Der Schöpfer von Claude empfiehlt, alle sechs Monate die gesamte KI-Ebene zu löschen. Doch diesen Rat blind zu befolgen, könnte der teuerste Fehler sein, den Sie dieses Jahr begehen.

Cassidy Wolfe
Ihre KI-Ebene löschen? Nicht so schnell.

Das „Alles löschen“-Mandat

Boris Cherny, der visionäre Schöpfer von Claude Code, warf kürzlich eine Granate in die KI-Entwickler-Community mit einer provokanten Anweisung: „Löschen Sie alle 6 Monate Ihre gesamte KI-Ebene.“ Dies war kein bloßer Vorschlag; es wirkte wie ein existenzielles Mandat und löste sofort einen Sturm der Debatte und Besorgnis in Entwicklerforen und sozialen Medien weltweit aus.

Diese kühne Ankündigung löste ein seismisches Beben im Ökosystem aus, das weitgehend als universelle Ablehnung hart erarbeiteter Prompt-Engineering-Expertise missverstanden wurde. Die unmittelbare, weit verbreitete Schlussfolgerung war, dass hochmoderne Modelle wie Opus 5 sich so dramatisch weiterentwickelt hätten, dass sie alle bisherigen, sorgfältig ausgearbeiteten Prompt-Ketten, benutzerdefinierten Logiken und komplexen Leitplanken völlig obsolet machten. Die Community rang mit der Vorstellung, dass ihre mühsamen Bemühungen, weniger leistungsfähige LLMs zu steuern, nun nicht nur unnötig, sondern vielleicht sogar schädlich seien.
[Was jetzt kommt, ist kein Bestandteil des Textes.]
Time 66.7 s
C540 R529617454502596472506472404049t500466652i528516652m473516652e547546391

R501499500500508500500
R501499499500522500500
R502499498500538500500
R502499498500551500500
Die Implikation traf tief und erschütterte den Kern der Entwickleridentität. Sie suggerierte, dass Monate, sogar Jahre des Erstellens komplexer globaler Regeln, spezialisierter Fähigkeiten und ausgefeilter Hooks – die gesamte maßgeschneiderte AI layer der Entwickler – plötzlich als wegwerfbarer, wertloser Ballast gebrandmarkt wurden. Diese kollektive Anstrengung, die durch das unerbittliche Tempo der LLM-Innovation scheinbar irrelevant wurde, erzeugte weit verbreitete Besorgnis in der Community. Viele Entwickler hinterfragten den unmittelbaren Wert ihrer erheblichen Investitionen in den Aufbau robuster KI-Systeme und befürchteten, dass ihr hart erarbeitetes geistiges Eigentum nun veraltet sei.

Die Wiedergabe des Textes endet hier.